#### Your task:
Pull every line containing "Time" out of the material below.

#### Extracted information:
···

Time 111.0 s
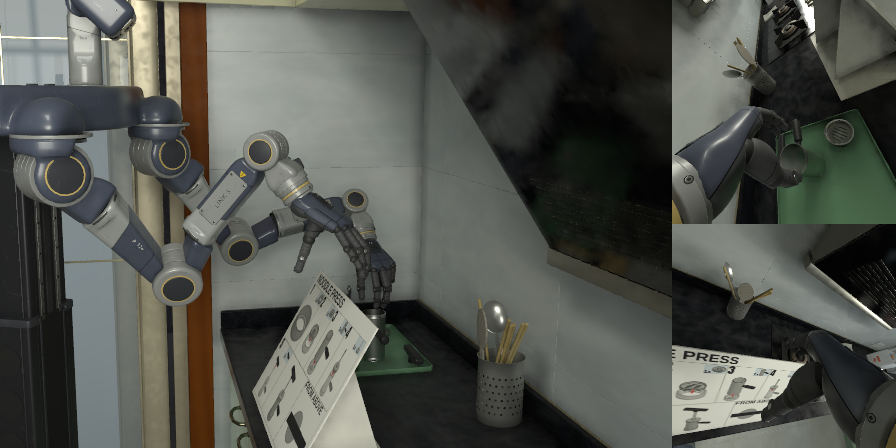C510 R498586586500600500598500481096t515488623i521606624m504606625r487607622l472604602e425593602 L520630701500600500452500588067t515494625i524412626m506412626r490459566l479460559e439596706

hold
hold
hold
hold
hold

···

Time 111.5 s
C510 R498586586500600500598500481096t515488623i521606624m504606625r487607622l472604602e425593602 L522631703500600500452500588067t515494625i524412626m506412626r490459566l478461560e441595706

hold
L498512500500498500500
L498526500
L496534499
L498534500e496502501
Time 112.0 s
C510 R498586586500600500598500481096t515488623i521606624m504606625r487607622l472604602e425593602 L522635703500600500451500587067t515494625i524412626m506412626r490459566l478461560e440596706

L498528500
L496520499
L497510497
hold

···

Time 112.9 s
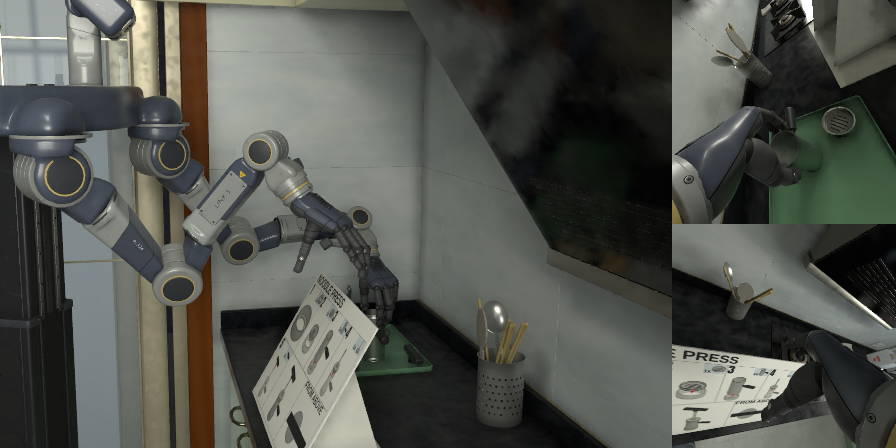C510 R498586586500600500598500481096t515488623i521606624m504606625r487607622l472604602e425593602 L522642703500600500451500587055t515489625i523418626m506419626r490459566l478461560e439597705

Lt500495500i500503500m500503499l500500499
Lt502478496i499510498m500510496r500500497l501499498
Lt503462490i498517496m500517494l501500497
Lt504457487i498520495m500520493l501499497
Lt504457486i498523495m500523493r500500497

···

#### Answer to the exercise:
Time 111.0 s
Time 111.5 s
Time 112.0 s
Time 112.9 s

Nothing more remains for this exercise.